Германскими посланниками были последовательно за мое время граф Плессен и князь Ратибор, с которым я встретился затем в Мадриде, где он был послом. Австро-венгерским посланником был ставший затем министром иностранных дел двуединой монархии барон Буриан (до Афин он был дипломатическим агентом в Софии, а перед тем - генеральным консулом в Москве). Он довольно свободно говорил по-русски. Германский и австро-венгерский посланники держались несколько особняком и являлись в Афинах среди остальных дипломатов как бы своего рода оппозицией, что соответствовало, между прочим, роли Германии и Австро-Венгрии в критском вопросе. После перевода герцога Аварны в Вену итальянским посланником был назначен Сильвестрелли, пробывший, впрочем, в Афинах недолго. Он был отозван по весьма курьезному в истории дипломатических сношений поводу. Им был представлен в римское министерство экономический доклад о Греции, где он отзывался о ней как о стране весьма отсталой в экономическом и культурном отношениях. По неосмотрительности консульты (Министерство иностранных дел) этот доклад был напечатан и стал известен грекам. После этого в афинской печати поднялась настоящая буря, посланника как-то забросали грязью, и он никуда не мог показываться без телохранителей. Итальянское правительство поспешило его отозвать, но, признавая свою вину, перевело его с повышением - послом в Мадрид. В конце XIX века Италия еще далеко не играла в восточном бассейне Средиземного моря той роли, которую она играет теперь. Хотя в критском вопросе она и присоединилась к трем державам-покровительницам (Англии, Франции и России), но все же занимала среди них второстепенное место. Между прочим, ее агенты получали гораздо меньше жалованья, чем их коллеги, представители других великих держав, и им приходилось проявлять необычайную экономию даже в канцелярских расходах. Мне помнится, например, случай, когда мы выступали вместе с Италией с совместной нотой. На мой вопрос итальянскому посланнику, скоро ли он может получить телеграфный ответ из Рима с одобрением текста ноты, он мне ответил, что его министерство разрешает сношения по телеграфу лишь в исключительных случаях и ему придется снестись с ним по почте.

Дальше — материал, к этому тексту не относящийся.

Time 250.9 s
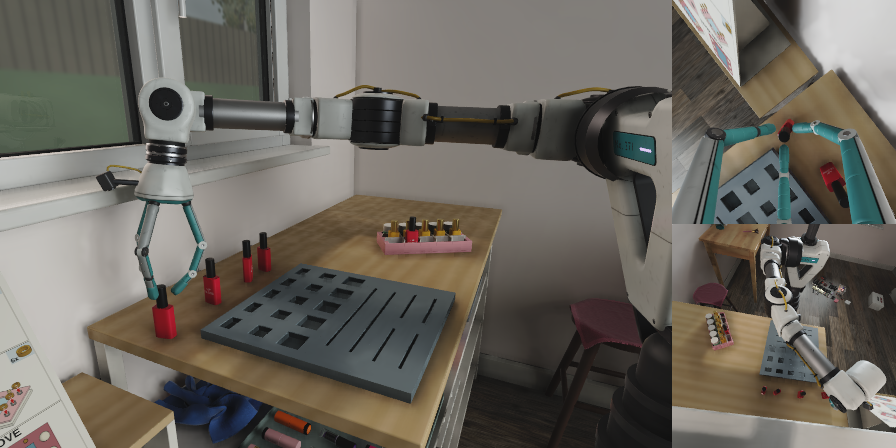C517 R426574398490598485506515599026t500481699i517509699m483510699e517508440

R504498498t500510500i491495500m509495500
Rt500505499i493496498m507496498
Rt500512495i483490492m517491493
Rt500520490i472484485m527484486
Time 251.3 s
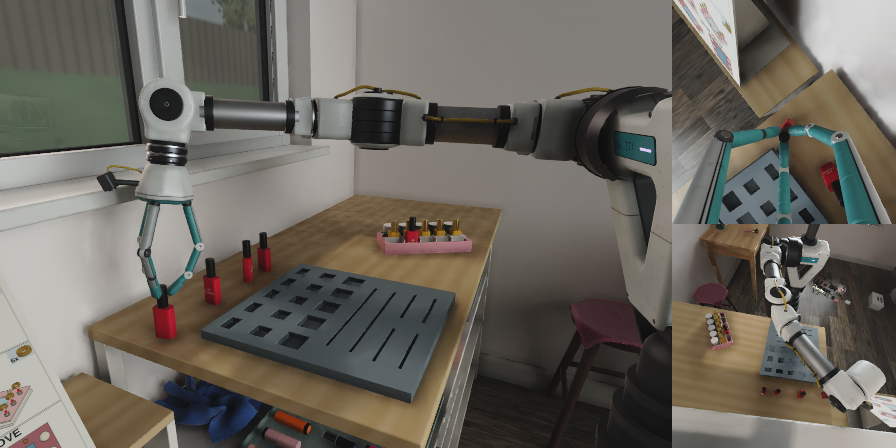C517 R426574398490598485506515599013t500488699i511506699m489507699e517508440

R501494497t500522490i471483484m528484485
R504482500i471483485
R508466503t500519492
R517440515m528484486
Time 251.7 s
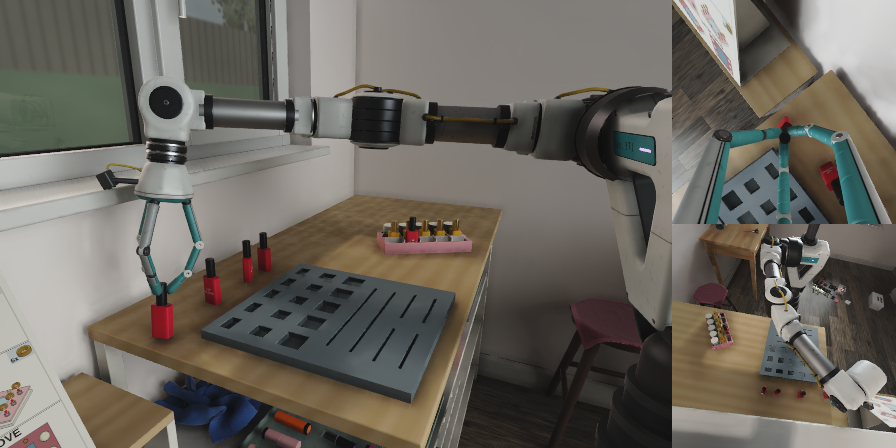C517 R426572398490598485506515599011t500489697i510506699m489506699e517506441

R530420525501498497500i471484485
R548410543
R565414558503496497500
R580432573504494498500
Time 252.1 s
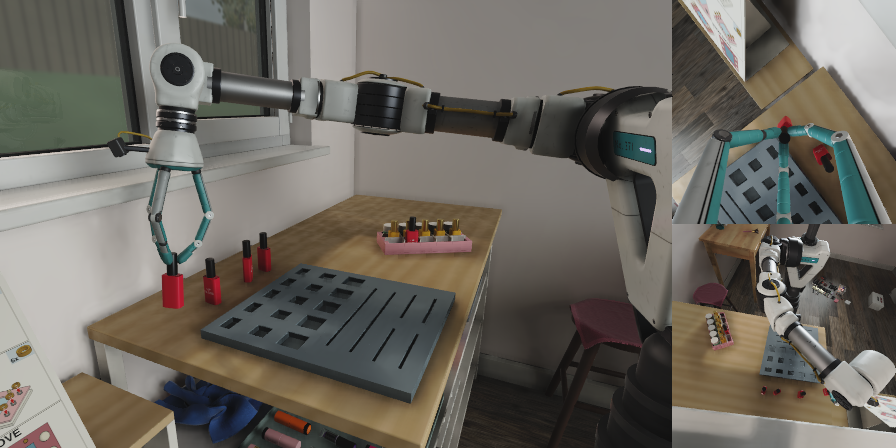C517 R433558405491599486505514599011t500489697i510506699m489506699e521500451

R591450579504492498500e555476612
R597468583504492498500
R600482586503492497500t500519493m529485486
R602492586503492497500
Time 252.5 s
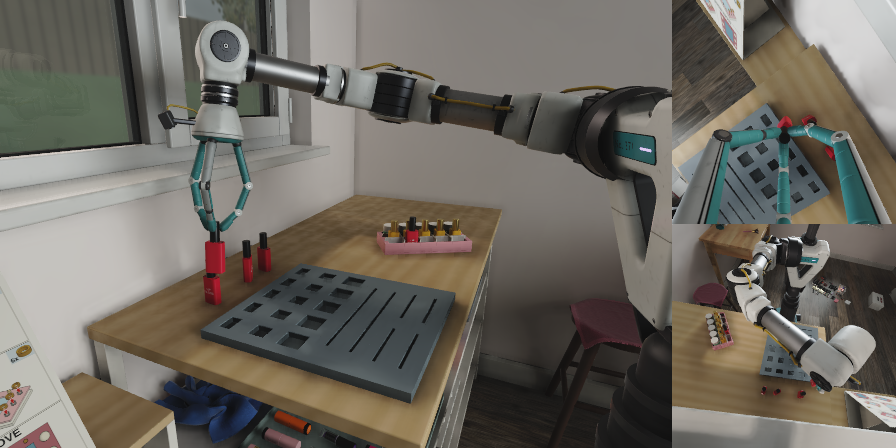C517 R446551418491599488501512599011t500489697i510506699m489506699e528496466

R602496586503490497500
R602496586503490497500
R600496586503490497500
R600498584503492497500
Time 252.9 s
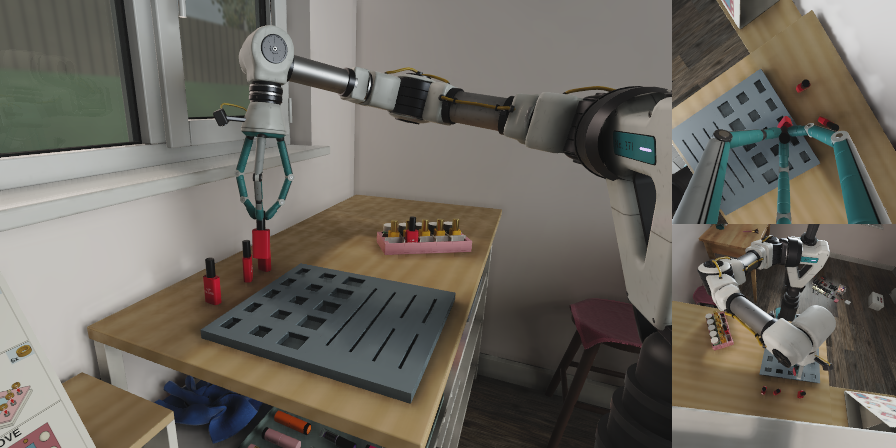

Как я уже говорил выше, в обязанности нашей афинской миссии входило участие в целом ряде придворных церемоний, которые вызывались близкими родственными отношениями петербургского и афинского дворов. За мое пребывание в Афинах там сменилось три русских посланника. Для них неизменно камнем преткновения служили именно эти отношения. Действительно, для русского дипломата, желавшего сохранить свое независимое положение и иметь возможность не выпускать из своих рук нити нашей политики в Греции, было весьма трудно отгородиться от постоянного вмешательства придворных влияний, сочетать свою независимость с "благосклонностью" местного двора. Последний переписывался по политическим вопросам с петербургскими родственниками помимо и иногда без ведома посланника. К тому же, согласно местным обычаям, каждая из крупных миссий в Афинах была вынуждена давать большие приемы в честь греческой королевской семьи. За мое время связи между петербургским и афинским дворами еще усилились двумя женитьбами: королевич Николай Греческий женился на великой княгине Елене Владимировне, а принцесса греческая Мария (младшая сестра жены великого князя Павла Александровича и Александры Георгиевны, в то время уже покойной) вышла замуж за великого князя Георгия Михайловича. Мне пришлось присутствовать на обеих свадьбах: на первой - в Петергофе и на второй - на острове Корфу.